Chapter 5 Caret Package

By now you are probably fatigued with understanding the details of writing the code to split data, doing Cross Validation, storing the results, and looking at descriptive stats associated with the resulting RMSE. And this is all before considering the various parameters associated with whatever method we wish to implement.

Each function has its own set of requirements which may not extend to other functions. What we need (well, what we would like) is a framework to streamline this process and automate it as much as possible but not at the expense of understanding the results.

The caret (Classification And Regression Training) package provides a uniform interface for calling different algorithms while simplifying the data splitting and RMSE calculation. It supports many different model types and also provides the ability to tune hyper parameters. Here are some of the features:

  • Streamlined and consistent syntax to implement any of the 238 different methods using a single function
  • Easy data splitting to simplify the creation of train / test pairs
  • Realistic model estimates through built-in resampling
  • Convenient feature importance determination
  • Easy selection of different performance metrics (e.g. “ROC”,“Accuracy”, “Sensitivity”)
  • Automated and semi-automated parameter tuning
  • Simplified comparison of different models

Note that caret provides a nice wrapper around the various modeling functions. Since each underlying model is itself a standalone R package and associated set of functions you can always call them directly should you prefer that approach. That’s what we have been doing in the earlier part of this text.

5.1 Putting caret To Work

It’s easy to get lost in all that we have been doing so let’s review what the typical predictive modeling workflow will look like:

  1. Data Import (.csv., extraction from a database, etc)
  2. Some Data Visualization
  3. Data Prep (We haven’t done any of this yet) - Missing, imputation - Scaling - Create dummy variables / one hot encoding - Dimensionality Reduction

  4. Data Splitting (training / test) - Determine split ration - K-Fold Cross Validation (repeated)

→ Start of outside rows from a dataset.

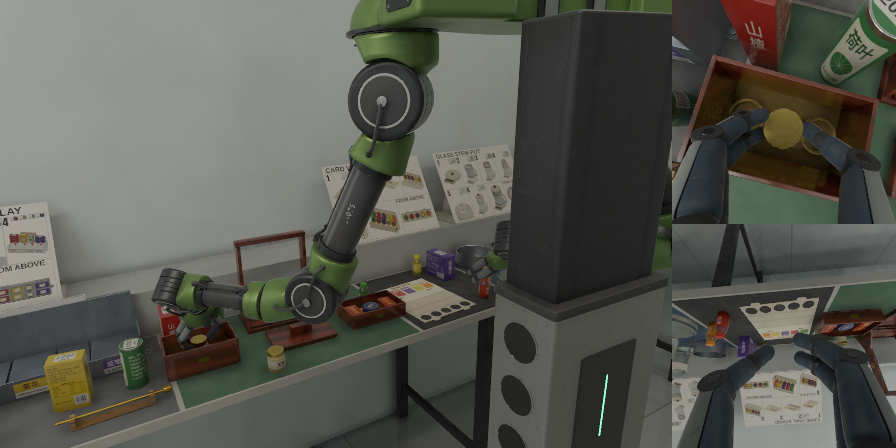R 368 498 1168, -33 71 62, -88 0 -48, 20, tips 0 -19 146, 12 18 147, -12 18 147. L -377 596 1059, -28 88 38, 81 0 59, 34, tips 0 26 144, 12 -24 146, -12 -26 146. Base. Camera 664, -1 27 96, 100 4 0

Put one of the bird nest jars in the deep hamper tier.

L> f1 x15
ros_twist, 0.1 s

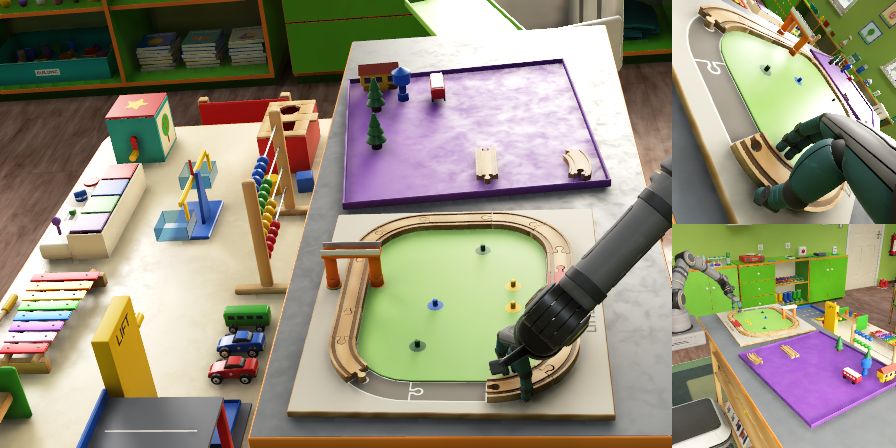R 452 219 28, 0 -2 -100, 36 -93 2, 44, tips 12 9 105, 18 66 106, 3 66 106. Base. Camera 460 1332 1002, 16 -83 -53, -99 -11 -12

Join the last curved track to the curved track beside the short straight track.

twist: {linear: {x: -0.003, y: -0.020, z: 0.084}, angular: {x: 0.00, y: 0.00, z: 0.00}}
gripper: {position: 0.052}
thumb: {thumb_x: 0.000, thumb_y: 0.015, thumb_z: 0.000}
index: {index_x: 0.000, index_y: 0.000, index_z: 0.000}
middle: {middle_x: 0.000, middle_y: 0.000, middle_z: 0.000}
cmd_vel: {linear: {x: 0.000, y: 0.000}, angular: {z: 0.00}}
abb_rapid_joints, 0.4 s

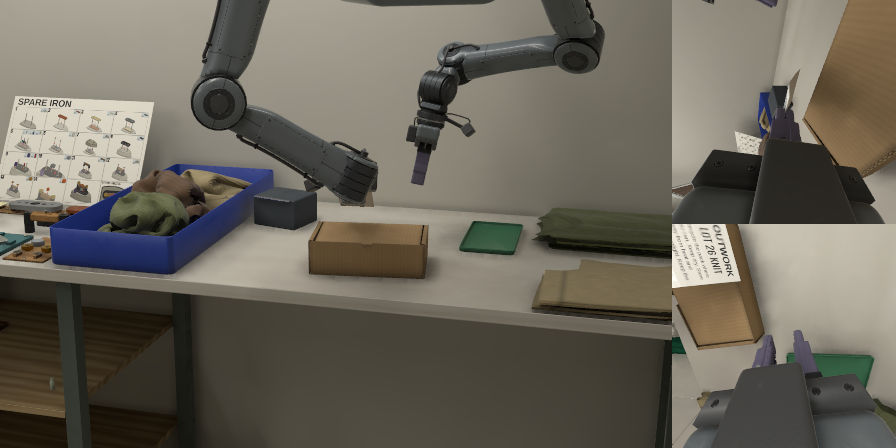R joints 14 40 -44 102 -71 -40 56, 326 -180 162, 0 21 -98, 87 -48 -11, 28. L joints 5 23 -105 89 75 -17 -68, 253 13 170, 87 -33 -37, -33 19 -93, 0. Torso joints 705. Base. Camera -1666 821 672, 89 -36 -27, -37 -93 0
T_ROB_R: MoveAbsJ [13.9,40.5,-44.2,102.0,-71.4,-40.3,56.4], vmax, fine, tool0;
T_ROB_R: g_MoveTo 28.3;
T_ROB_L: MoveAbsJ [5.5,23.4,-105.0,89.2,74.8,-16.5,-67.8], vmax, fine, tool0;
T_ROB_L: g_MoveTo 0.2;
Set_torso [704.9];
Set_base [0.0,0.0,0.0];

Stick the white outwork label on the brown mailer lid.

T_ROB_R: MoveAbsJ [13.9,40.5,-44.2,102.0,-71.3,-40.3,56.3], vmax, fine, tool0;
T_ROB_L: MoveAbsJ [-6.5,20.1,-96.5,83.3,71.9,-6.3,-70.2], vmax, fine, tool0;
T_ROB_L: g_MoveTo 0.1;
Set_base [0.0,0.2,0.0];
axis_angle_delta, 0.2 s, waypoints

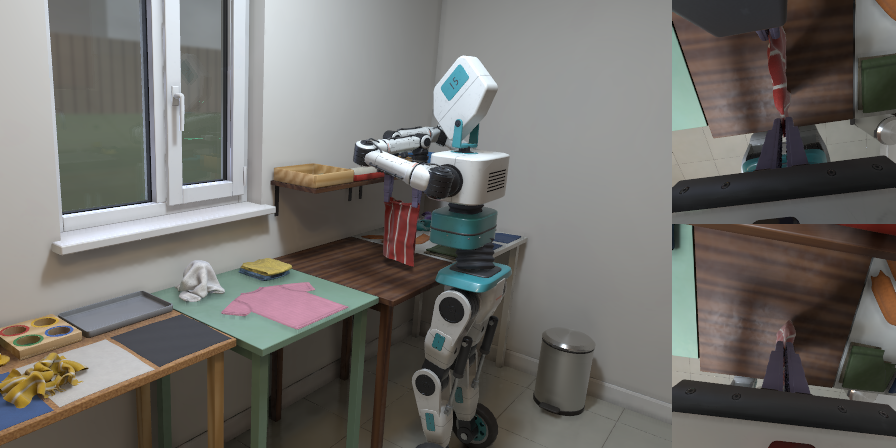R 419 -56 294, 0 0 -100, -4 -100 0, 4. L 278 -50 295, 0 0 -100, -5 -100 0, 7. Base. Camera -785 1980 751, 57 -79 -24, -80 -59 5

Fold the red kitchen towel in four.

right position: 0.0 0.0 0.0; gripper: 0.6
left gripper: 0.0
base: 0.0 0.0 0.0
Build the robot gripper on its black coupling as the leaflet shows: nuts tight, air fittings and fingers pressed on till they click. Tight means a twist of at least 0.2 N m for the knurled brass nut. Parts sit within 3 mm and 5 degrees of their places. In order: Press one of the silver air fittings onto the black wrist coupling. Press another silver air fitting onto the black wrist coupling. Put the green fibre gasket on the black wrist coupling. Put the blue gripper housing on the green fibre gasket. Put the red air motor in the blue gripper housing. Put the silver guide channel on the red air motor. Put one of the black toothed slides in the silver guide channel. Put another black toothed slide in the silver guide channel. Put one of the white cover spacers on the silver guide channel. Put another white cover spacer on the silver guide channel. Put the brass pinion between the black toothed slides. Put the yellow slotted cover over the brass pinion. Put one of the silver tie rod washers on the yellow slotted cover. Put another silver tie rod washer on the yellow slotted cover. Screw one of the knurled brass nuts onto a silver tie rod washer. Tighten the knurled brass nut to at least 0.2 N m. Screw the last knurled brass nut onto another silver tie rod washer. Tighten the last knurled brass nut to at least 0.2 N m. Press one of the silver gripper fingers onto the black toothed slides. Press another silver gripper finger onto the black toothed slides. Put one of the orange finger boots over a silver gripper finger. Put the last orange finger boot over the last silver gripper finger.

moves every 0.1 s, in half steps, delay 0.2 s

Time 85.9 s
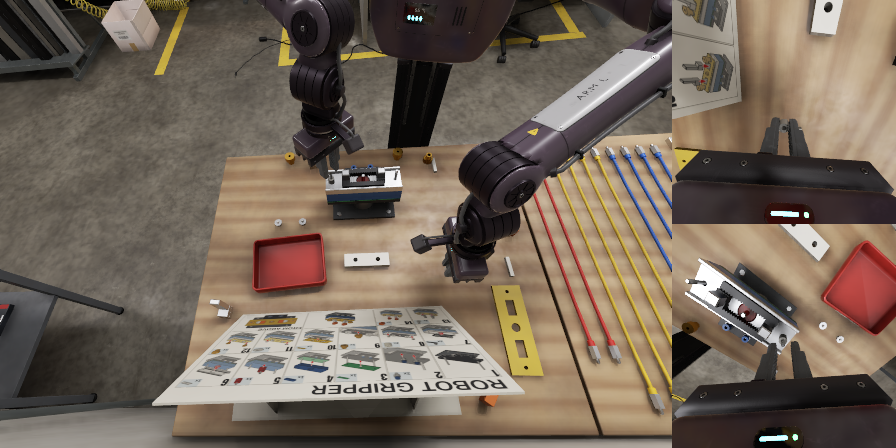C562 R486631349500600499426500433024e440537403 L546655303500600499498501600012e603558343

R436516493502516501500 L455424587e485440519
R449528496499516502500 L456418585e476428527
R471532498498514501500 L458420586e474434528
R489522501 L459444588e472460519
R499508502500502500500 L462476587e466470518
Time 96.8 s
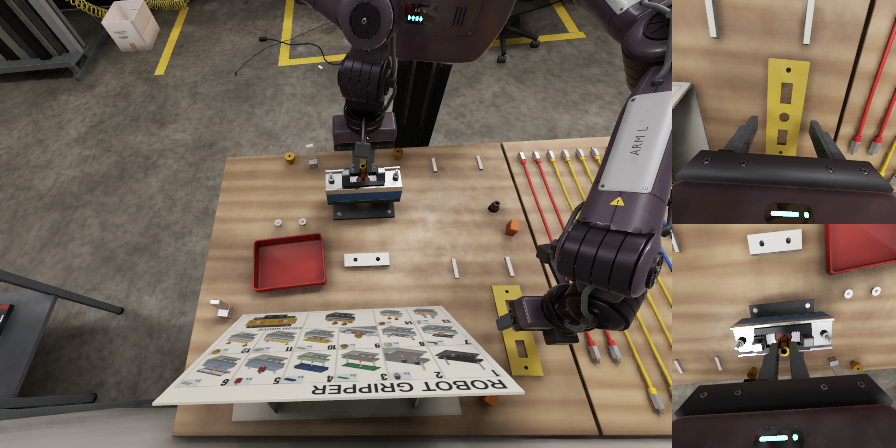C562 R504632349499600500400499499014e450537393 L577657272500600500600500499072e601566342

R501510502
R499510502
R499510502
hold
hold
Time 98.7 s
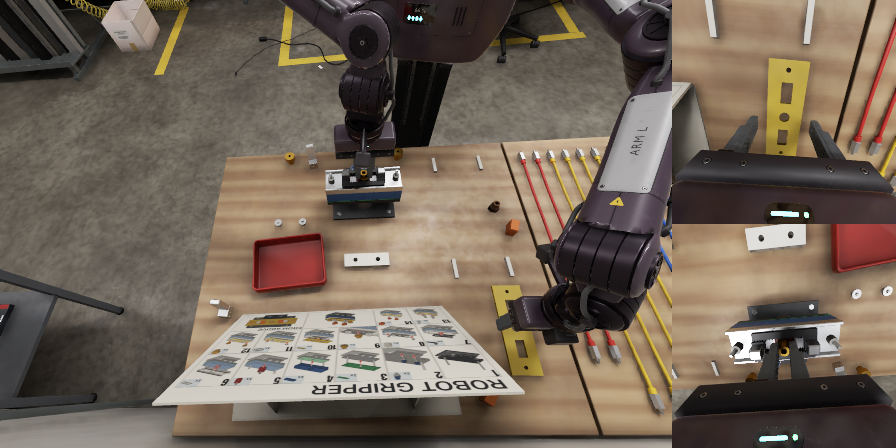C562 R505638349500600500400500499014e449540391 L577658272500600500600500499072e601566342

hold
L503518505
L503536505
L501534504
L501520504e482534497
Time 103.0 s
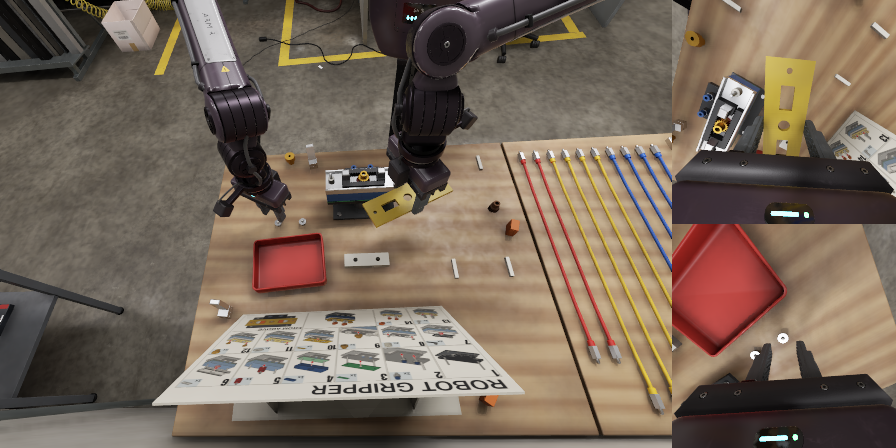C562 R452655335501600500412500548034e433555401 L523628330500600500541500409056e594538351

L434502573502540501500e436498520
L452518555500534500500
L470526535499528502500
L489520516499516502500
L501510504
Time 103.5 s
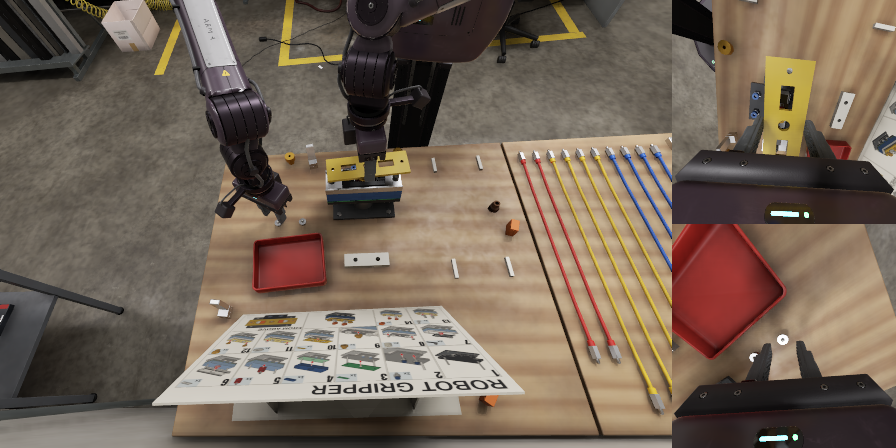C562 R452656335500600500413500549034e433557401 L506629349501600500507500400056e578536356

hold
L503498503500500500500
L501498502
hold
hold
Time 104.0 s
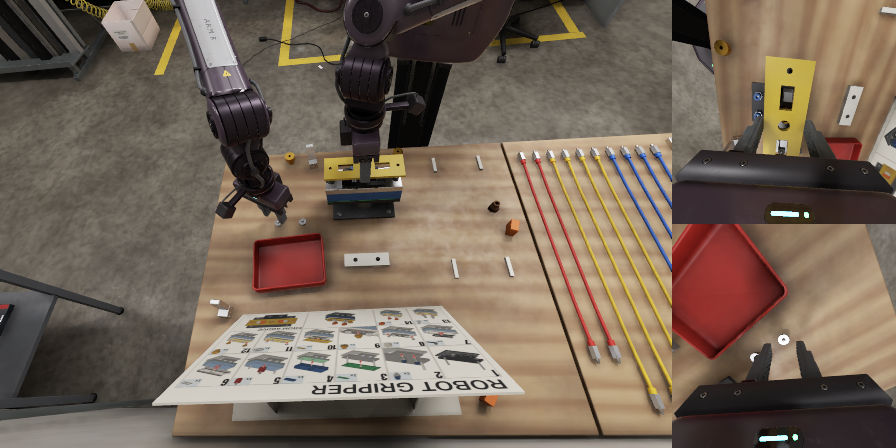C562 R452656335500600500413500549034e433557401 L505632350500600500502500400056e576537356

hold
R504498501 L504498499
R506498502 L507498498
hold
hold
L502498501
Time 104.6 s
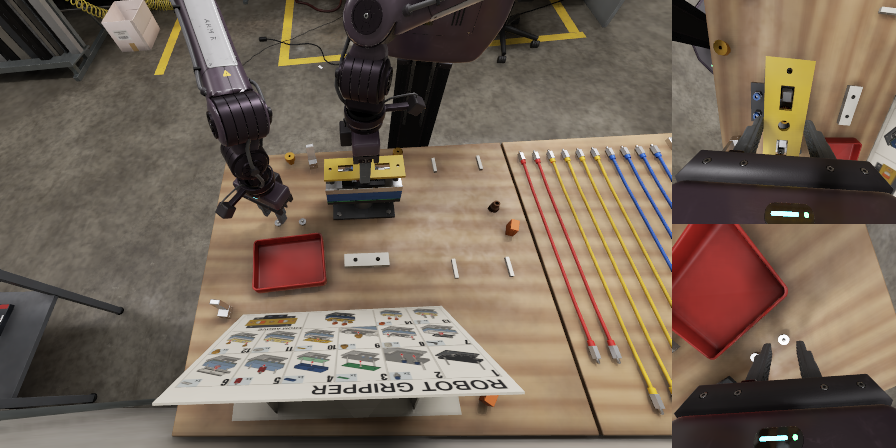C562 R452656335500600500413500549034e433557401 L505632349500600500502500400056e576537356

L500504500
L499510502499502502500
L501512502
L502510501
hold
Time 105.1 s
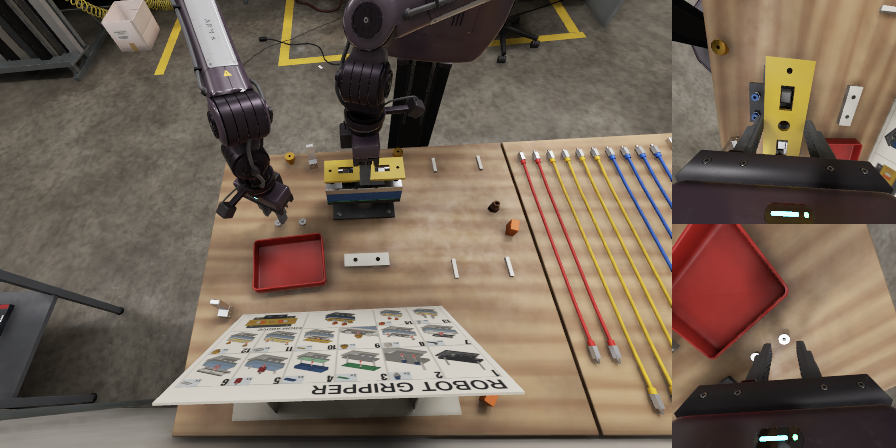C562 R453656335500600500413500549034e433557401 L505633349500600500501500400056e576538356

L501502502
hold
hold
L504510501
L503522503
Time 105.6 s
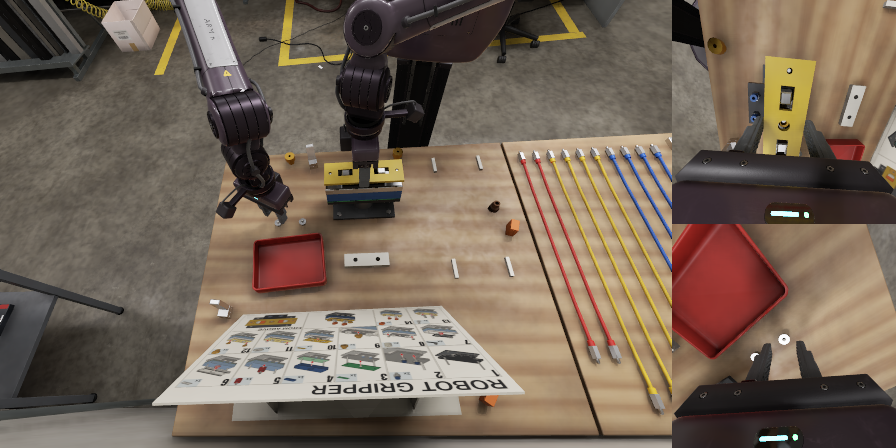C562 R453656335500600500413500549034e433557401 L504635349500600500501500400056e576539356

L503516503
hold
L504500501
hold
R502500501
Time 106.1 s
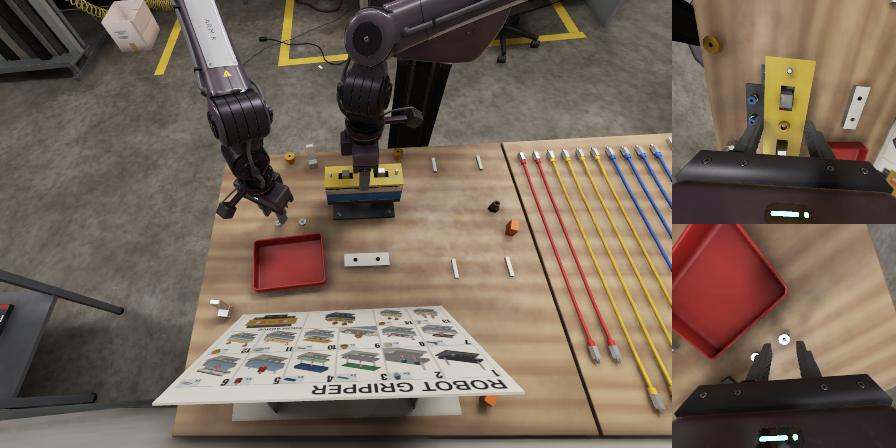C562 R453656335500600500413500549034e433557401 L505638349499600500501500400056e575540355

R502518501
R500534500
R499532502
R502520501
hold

  5. Modeling / Prediction

  6. Evaluation

To do step 5 requires some predefined idea of a performance metric. We have been using RMSE and will continue to do so as we rework some of the previous examples using the caret package.

5.2 Back To The Beginning

It is implied that in predictive modeling the ultimate goal is to generate a model that could be reasonably applied to new data. As we have learned, it is best to train any model on a data set that has been (re)sampled in some way (e.g. K Fold CV) which should help provide a more realistic estimate of “out of sample” error.

In our earliest example we tried to predict the MPG from mtcars using a basic linear modeling function. The caret package provides a uniform way to do this which allows us to easily substitute in alternative functions without having to majorly change our code.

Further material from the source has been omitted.